Cellectar Biosciences is focused on the discovery, development and commercialization of drugs for the treatment of cancer. The company is developing proprietary drugs independently and through research and development collaborations. The company’s core objective is to leverage its proprietary Phospholipid Drug Conjugate(TM) (“PDC”) delivery platform to develop PDCs that specifically target cancer cells, delivering improved efficacy and better safety as a result of fewer off-target effects. The company’s PDC platform possesses the potential for the discovery and development of the next-generation of cancer-targeting treatments, and it plans to develop PDCs independently and through research and development collaborations.
The company’s lead PDC therapeutic, CLR 131, is currently in two clinical studies. The CLOVER-1 Phase 2 study and the Phase 1 pediatric safety study. The CLOVER-1 study met the primary efficacy endpoints from the Part A dose-exploration portion, conducted in r/r B-cell malignancies, and is now enrolling in expansion cohorts evaluating in triple class refractory multiple myeloma and BTK inhibitor failed Waldenstrom’s macroglobulinemia patients.
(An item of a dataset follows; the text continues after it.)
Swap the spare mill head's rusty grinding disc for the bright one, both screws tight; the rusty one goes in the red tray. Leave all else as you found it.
The dosing regimen is designed to provide the optimal dose identified in Part A of >60 mCi total body dose. The data from the Part A portion were announced on Feb. 19, 2020.
The Phase 1 pediatric study is an open-label, sequential-group, dose-escalation study to evaluate the safety and tolerability of CLR 131 in children and adolescents with relapsed or refractory cancers, including malignant brain tumors, neuroblastoma, sarcomas, and lymphomas (including Hodgkin’s lymphoma). The Phase 1 study is being conducted internationally at seven leading pediatric cancer centers.